Normalization of electromyographic (EMG) activity is a procedure that is commonly used for comparing myoelectric activity of different muscles or different individuals. It is important to point out that there are concerns in the limitations of using normalization strategies in EMG data (2,8,24,27,29). Subcutaneous fat, skin impedance, and electrode placement are some candidate sources of intermuscular and intersubject variability that make these comparisons challenging otherwise (10,14,23). Differences in subcutaneous tissue thickness alone could contribute up to 81.2% of the variance in EMG amplitude measurement (6).
One normalization procedure is to express EMG amplitude relative to muscle-specific maximal values, which are typically recorded during maximal isometric contractions. The normalization procedure does not consider the nonlinear relationship between muscular activation and muscular force, nor does it compensate for differences in muscle length or contractile velocity. However, expressing the amplitude of muscular activity relative to a maximal or submaximal value is the preferred means by which comparisons between muscles or individuals are made.
When maximal isometric contractions are utilized to obtain a value for maximal muscular activation, the optimal mechanical conditions to elicit maximum muscle action should be considered. In muscles that cross joints of the upper and lower extremities, this is relatively straightforward compared with the muscles of the trunk which operate in many degrees of freedom. To find a single maximal value in trunk muscles, some researchers have recorded maximal EMG amplitude from contractions in several directions (e.g., 9,12,15). Because these data have not been reported in detail, the prime action for recording maximal EMG amplitude has not been established. Therefore, it was the purpose of the present experiment to examine the EMG amplitude of six bilateral trunk muscles during maximal isometric contractions in three cardinal planes and to determine the appropriate action that should be used to obtain the best representation of maximal activation for EMG normalization applications in healthy subjects and back-pain patients.
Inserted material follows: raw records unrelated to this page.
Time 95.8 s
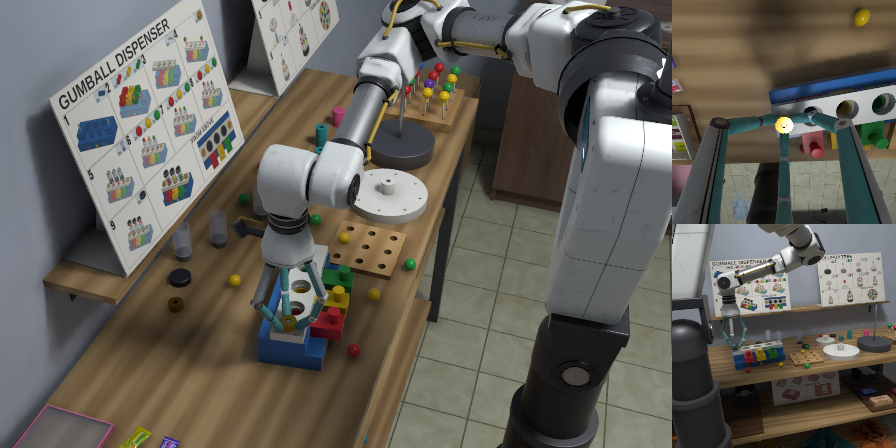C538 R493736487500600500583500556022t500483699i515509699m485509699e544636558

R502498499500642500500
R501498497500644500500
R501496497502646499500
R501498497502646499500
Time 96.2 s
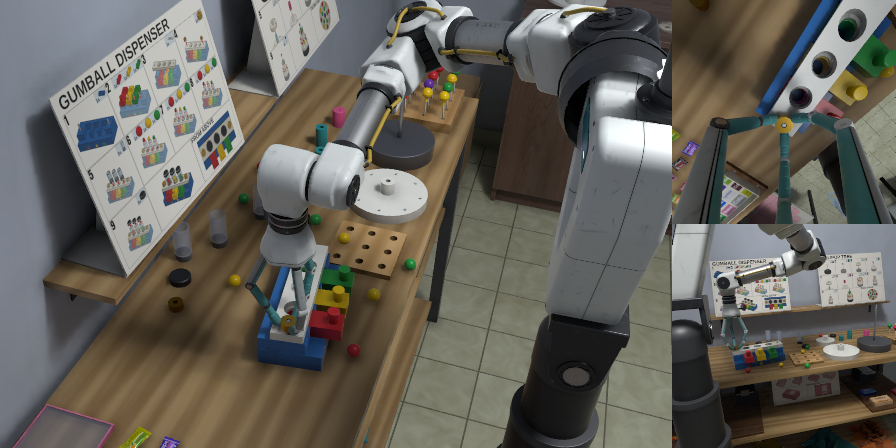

Forty-three male subjects were recruited for this study. The study was approved by the Medical Research Ethics Committee of The University of Queensland, and all subjects gave their written informed consent to participate. Healthy subjects (N = 28) did not recall any history of back pain, and their mean (± SD) age, height, and weight were 30.2 ± 7.6 yr, 1.7 ± 0.1 m, and 67.2 ± 10.1 kg, respectively.
Fifteen back-pain patients (age = 27.9 ± 6.7 yr, height = 1.8 ± 0.1 m, weight = 74.4 ± 9.5 kg) were selected based on their back pain (a) of insidious or nontraumatic onset; (b) of at least 12 months duration; (c) of severity that required either treatment, sick leave, or bed rest; and (d) of a nature that is either episodic with at least one episode of back pain each year or semicontinuous with periods of greater or lesser pain. Subjects were excluded if their pain was caused by neoplasm, infection, or neuromuscular disease, or if they had previous spinal surgery. As it was important to avoid pain during the testing, only patients with minimal or no pain at the time of testing were recruited. The level of pain at the time of testing was rated at 1.1 ± 0.9 (range 0–2.8) using a 10-cm visual analog scale (7). The mean duration of back pain of the patient group was 6.1 ± 3.9 yr (range 1.1–15.5).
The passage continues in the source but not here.